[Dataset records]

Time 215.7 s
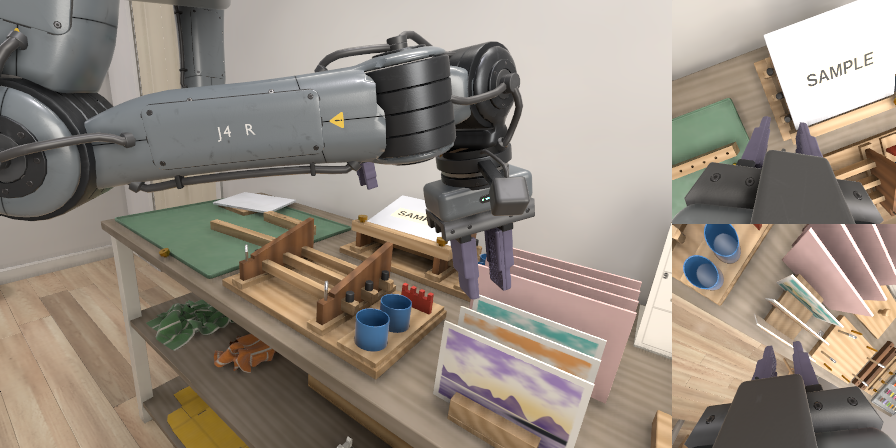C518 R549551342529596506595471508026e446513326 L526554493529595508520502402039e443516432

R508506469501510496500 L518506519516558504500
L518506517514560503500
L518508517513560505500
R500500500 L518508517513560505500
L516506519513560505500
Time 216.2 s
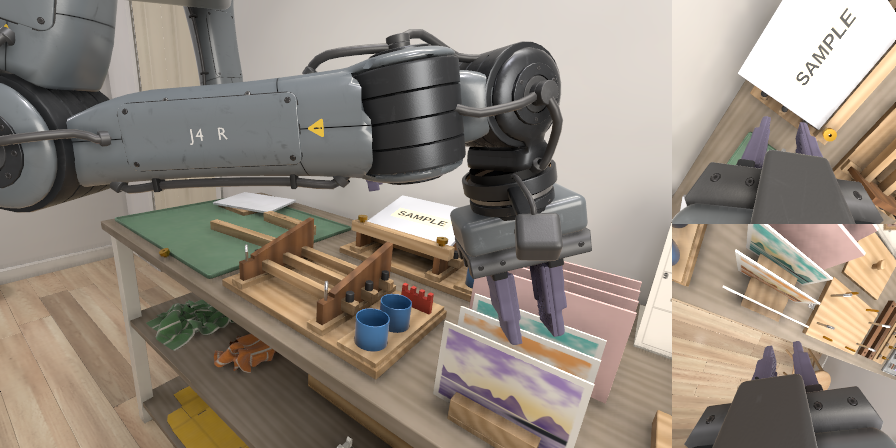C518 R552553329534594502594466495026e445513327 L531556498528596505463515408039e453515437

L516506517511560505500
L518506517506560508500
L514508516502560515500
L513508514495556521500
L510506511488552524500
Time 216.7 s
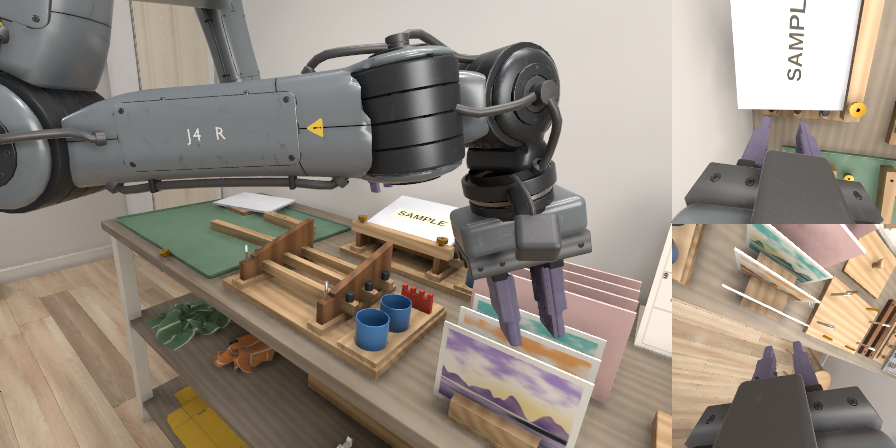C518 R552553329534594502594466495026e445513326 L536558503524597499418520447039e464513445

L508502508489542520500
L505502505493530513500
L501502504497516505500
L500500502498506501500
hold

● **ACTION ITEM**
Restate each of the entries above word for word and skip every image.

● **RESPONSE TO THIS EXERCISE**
Time 215.7 s
C518 R549551342529596506595471508026e446513326 L526554493529595508520502402039e443516432

R508506469501510496500 L518506519516558504500
L518506517514560503500
L518508517513560505500
R500500500 L518508517513560505500
L516506519513560505500
Time 216.2 s
C518 R552553329534594502594466495026e445513327 L531556498528596505463515408039e453515437

L516506517511560505500
L518506517506560508500
L514508516502560515500
L513508514495556521500
L510506511488552524500
Time 216.7 s
C518 R552553329534594502594466495026e445513326 L536558503524597499418520447039e464513445

L508502508489542520500
L505502505493530513500
L501502504497516505500
L500500502498506501500
hold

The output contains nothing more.